Osaifu-Keitai ou “seu telefone é sua carteira”

Em grande parte do mundo, incluindo os EUA, sistemas de pagamento móvel têm sido ignorados ou abandonados após inícios vacilantes. Não no Japão (se você já percebeu uma tendência aqui, bom trabalho!). Osaifu-Keitai, o padrão de e-wallet (e-carteira) adotado pelos pesos-pesados japoneses de telecomunicação NTT DoCoMo, SoftBank e au, essencialmente tornam as carteiras obsoletas. Telefones equipados com Osaifu-Keitai podem ser recarregados com dinheiro, baixar tíquetes para qualquer coisa – de evento esportivo a viagem de avião –, servir como identificação oficial e ser linkados a um cartão de crédito.

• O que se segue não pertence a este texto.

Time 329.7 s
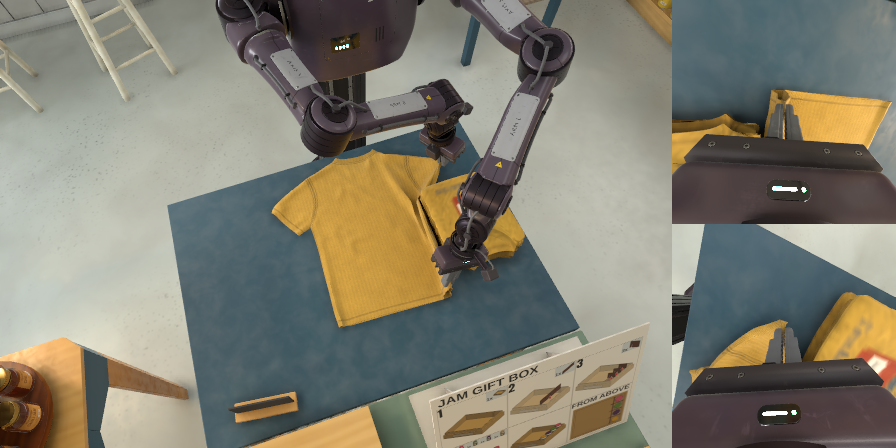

Devido a incertezas sobre a demanda por um serviço desse tipo e muita red tape (fita vermelha; termo usado para se referir a burocracia, regulação excessiva etc.), nenhum padrão comparável emergiu nos Estados Unidos, e isso é uma vergonha: se você pode chegar a um acordo sobre nebulosas questões de privacidade associadas com o porte de tantas informações privadas em um dispositivo fácil de perder, ele parece ser o tipo simples, óbvio e fundamentalmente bom de progresso tecnológico que é provavelmente, com ou sem o nosso consentimento, inevitável.

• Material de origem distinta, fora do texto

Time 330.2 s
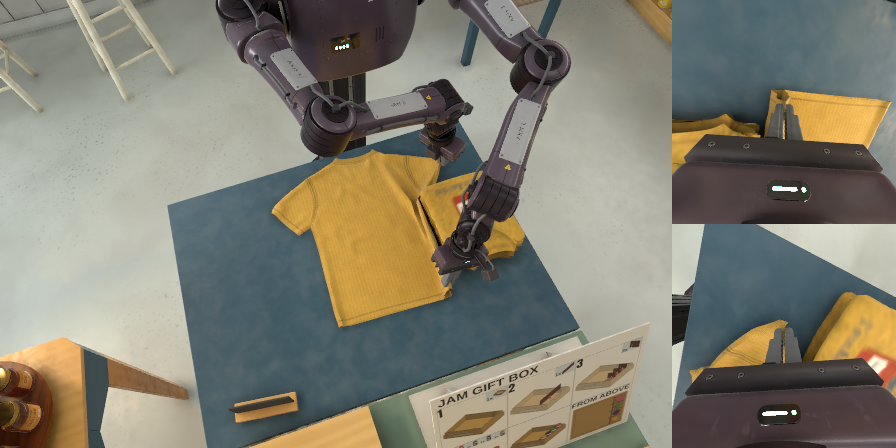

Troca de mensagens instantâneas de próxima geração

A AOL (ênfase no A), com o peso dos velhos estereótipos de usuários “tectardados” e da persistente associação com geriatria e filmes da Meg Ryan do final dos anos 90, não tem a melhor imagem pública. Mas ela continua com a plataforma de messaging mais popular dos EUA! O AIM, embora seja um vestígio de um serviço com o qual a empresa já não se importa muito, é o padrão de facto para troca de mensagens nos EUA (e em Israel, estranhamente). Como nós já vimos, porém, isso nem sempre significa muito.

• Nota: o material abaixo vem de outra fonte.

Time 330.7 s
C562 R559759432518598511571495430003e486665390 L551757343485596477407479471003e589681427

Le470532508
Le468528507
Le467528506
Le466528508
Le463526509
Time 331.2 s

Globalmente, os números do AIM/ICQ/iChat são sobrepujados massivamente pelos do MSN – ou Windows Live, como ele tem sido chamado nos últimos anos. Na China, o maior mercado de IM, a maioria das pessoas não liga para nenhum desses, optando pelo serviço Tencent QQ.  Os dois nasceram sólidos cinco anos depois do AIM, mas seus recursos extras – basicamente add-ons para mensagens voltados a atrair o pessoal mais jovem – são de utilidade questionável. Não é que persistir com o AIM tenha deixado os norte-americanos com um serviço inferior, é mais o fato de isso ter isolado-os, de uma maneira pequena, do resto do mundo do messaging.

MiniDisc

A história do MiniDisco sintetiza o regionalismo tecnológico: um competidor sólido e capaz para o domínio do formato de áudio regravável, o MD foi recebido com entusiasmo no Japão. Ele era extremamente avançado para o seu tempo, fornecendo qualidade de áudio fantástica, semelhante à do CD, com capacidades de gravação como as de uma fita cassete, tudo em um pacote mais portátil do que qualquer um desses formatos. Embora tenha sido introduzido no começo dos anos 90, o formato se sustentou bem contra a primeira geração de tocadores de MP3, que, com suas capacidades limitadas, poucos recursos e altos preços, não forneciam bem uma vantagem perceptível sobre as veneráveis unidades de MD. A Sony tinha um produto sólido – e até meio que um hit – em suas mãos.

Ao menos, isso é o que ocorreu em Tóquio. Apesar dos melhores esforços da Sony – e o que parecia uma linha sem fim de renovações de produto – o MiniDisc nunca foi mais do que um tocador marginal nos EUA. Sim, ele ganhou aplausos de audiófilos e músicos (confira as informações das gravações de milhares de concertos no Archive.org se você não acredita em mim), mas o formato nunca decolou, nem como mídia de gravação, nem – devido às gravadoras e sua aversão a riscos e ao alto custo da mídia em si – como um competidor para o CD. Quando os tocadores de MP3 atingiram a maioridade, as portas do MD nos Estados Unidos finalmente foram trancadas para sempre. A Sony, é claro, levou um tempo para entender a mensagem, e Steve Jobs estava rindo o tempo todo.